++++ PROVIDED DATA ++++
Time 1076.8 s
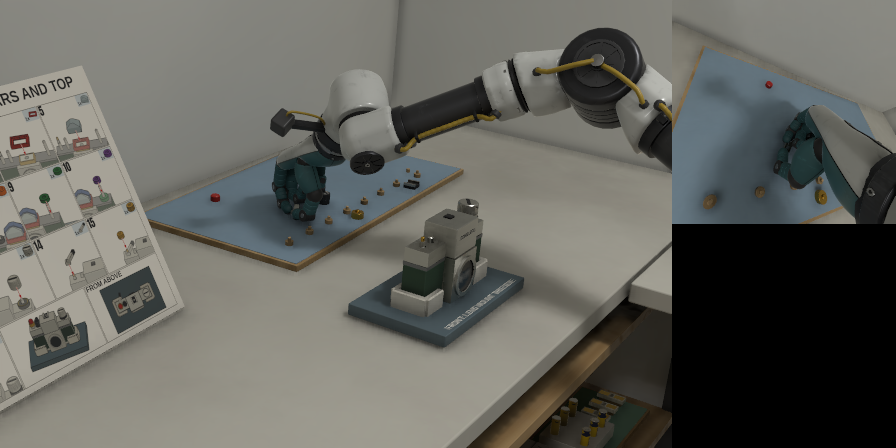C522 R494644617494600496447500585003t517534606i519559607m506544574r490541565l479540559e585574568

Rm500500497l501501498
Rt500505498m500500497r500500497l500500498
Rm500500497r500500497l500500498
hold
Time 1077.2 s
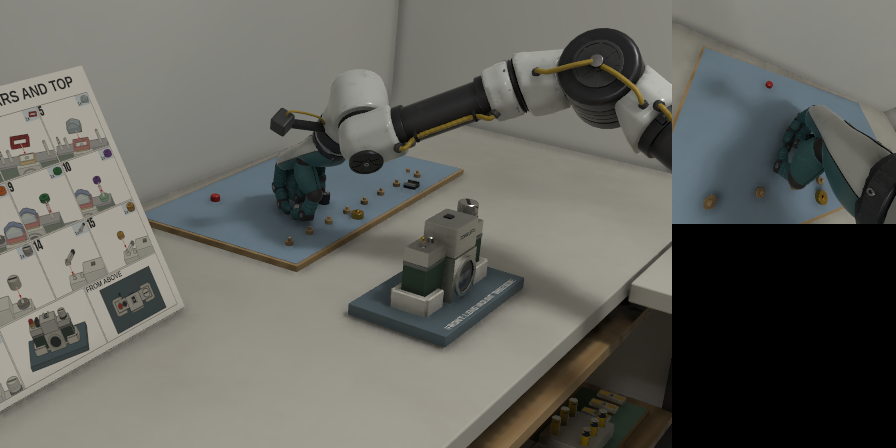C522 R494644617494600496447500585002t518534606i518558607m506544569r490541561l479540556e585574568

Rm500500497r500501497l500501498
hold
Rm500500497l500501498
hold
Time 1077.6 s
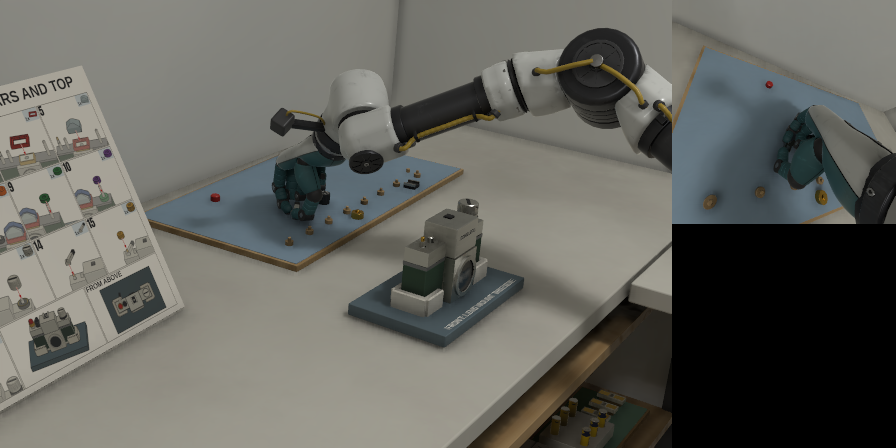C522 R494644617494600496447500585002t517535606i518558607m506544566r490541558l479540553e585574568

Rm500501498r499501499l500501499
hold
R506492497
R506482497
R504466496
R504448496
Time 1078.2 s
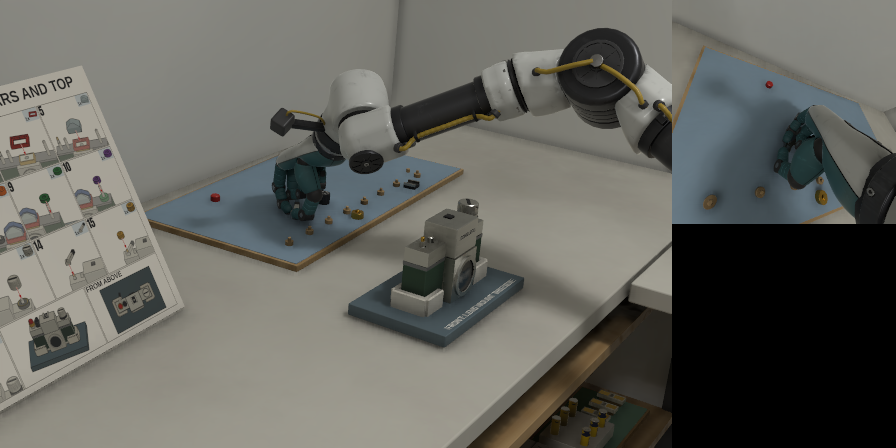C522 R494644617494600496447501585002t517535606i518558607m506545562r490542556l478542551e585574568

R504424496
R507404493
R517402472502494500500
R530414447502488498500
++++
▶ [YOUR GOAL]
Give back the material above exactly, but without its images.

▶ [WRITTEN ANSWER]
Time 1076.8 s
C522 R494644617494600496447500585003t517534606i519559607m506544574r490541565l479540559e585574568

Rm500500497l501501498
Rt500505498m500500497r500500497l500500498
Rm500500497r500500497l500500498
hold
Time 1077.2 s
C522 R494644617494600496447500585002t518534606i518558607m506544569r490541561l479540556e585574568

Rm500500497r500501497l500501498
hold
Rm500500497l500501498
hold
Time 1077.6 s
C522 R494644617494600496447500585002t517535606i518558607m506544566r490541558l479540553e585574568

Rm500501498r499501499l500501499
hold
R506492497
R506482497
R504466496
R504448496
Time 1078.2 s
C522 R494644617494600496447501585002t517535606i518558607m506545562r490542556l478542551e585574568

R504424496
R507404493
R517402472502494500500
R530414447502488498500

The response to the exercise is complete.